5. En troisième lieu, Mme A ne peut utilement se prévaloir des énonciations de la circulaire du ministre de l'intérieur, de la sécurité intérieure et des libertés locales NOR/INT/D/04/00134/C du 30 octobre 2004, dès lors que ces énonciations ne constituent pas des lignes directrices et sont dépourvues de caractère réglementaire.

6. En quatrième lieu, pour les motifs exposés au point 4, le moyen tiré de la méconnaissance de l'article 8 de la convention européenne de sauvegarde des droits de l'homme et des libertés fondamentales doit également être écarté en tant qu'il est soulevé à l'appui des conclusions en annulation de la décision portant obligation de quitter le territoire français.

7. En cinquième lieu, il ressort des pièces du dossier et de tout ce qui précède que le préfet du Morbihan a procédé à un examen complet de la situation de Mme A préalablement à l'édiction de l'arrêté attaqué.

Sur les conclusions présentées aux fins d'injonction et d'astreinte :

8. Le présent jugement, qui rejette les conclusions de la requête de Mme A présentées aux fins d'annulation, n'implique aucune mesure d'exécution. Par suite, ses conclusions aux fins d'injonction et d'astreinte doivent être rejetées.

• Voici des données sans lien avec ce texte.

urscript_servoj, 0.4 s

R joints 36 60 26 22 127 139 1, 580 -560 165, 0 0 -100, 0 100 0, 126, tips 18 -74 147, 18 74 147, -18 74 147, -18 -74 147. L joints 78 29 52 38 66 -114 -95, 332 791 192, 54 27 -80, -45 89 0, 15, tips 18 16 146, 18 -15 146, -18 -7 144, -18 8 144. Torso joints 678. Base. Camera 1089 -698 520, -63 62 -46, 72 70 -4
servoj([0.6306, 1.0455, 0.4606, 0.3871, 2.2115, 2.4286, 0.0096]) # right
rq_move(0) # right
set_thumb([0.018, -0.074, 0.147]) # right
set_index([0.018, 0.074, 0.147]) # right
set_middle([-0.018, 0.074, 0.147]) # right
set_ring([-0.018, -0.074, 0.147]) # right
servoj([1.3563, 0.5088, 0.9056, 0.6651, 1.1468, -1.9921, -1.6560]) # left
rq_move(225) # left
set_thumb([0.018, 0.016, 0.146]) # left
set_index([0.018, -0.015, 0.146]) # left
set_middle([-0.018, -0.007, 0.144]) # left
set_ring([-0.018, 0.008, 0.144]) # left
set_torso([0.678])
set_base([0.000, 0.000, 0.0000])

Sur les frais de l'instance :

9. Les dispositions de l'article L. 761-1 du code de justice administrative font obstacle à l'octroi d'une somme au titre des frais exposés et non compris dans les dépens à la partie perdante. Par suite, la demande présentée par Mme A sur le fondement de ces dispositions, doit être rejetée.

D E C I D E :

Article 1er : La requête de Mme A est rejetée.

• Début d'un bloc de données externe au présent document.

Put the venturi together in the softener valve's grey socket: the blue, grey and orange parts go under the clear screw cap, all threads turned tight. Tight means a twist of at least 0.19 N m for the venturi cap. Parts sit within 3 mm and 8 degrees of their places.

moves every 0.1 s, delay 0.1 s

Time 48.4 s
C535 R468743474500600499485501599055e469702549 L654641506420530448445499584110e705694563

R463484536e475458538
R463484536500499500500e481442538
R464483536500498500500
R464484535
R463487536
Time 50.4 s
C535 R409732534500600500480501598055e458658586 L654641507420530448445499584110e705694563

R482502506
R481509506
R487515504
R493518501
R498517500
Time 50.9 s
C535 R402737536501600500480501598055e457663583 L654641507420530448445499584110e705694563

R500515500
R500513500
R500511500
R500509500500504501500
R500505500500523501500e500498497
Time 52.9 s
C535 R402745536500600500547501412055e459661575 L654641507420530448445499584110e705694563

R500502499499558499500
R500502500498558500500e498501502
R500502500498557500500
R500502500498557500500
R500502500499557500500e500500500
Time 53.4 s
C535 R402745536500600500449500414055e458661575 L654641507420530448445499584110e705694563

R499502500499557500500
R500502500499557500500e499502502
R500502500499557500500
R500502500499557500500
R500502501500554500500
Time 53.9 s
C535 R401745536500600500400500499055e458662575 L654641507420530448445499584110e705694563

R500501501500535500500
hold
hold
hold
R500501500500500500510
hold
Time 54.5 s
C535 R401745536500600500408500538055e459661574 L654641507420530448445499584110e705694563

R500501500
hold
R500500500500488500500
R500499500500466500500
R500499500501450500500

Article 2 : Le présent jugement sera notifié à M. D A et au préfet du Morbihan.

Délibéré après l'audience du 6 décembre 2023, à laquelle siégeaient :

M. Jouno, président,

M. Albouy, premier conseiller,

M. Ambert, conseiller.

Rendu public par mise à disposition au greffe le 20 décembre 2023.

Le rapporteur,

signé

E. AlbouyLe président,

signé

T. Jouno

La greffière,

signé

S. Guillou

La République mande et ordonne au préfet du Morbihan en ce qui le concerne et à tous commissaires de justice à ce requis en ce qui concerne les voies de droit commun, contre les parties privées, de pourvoir à l'exécution de la présente décision.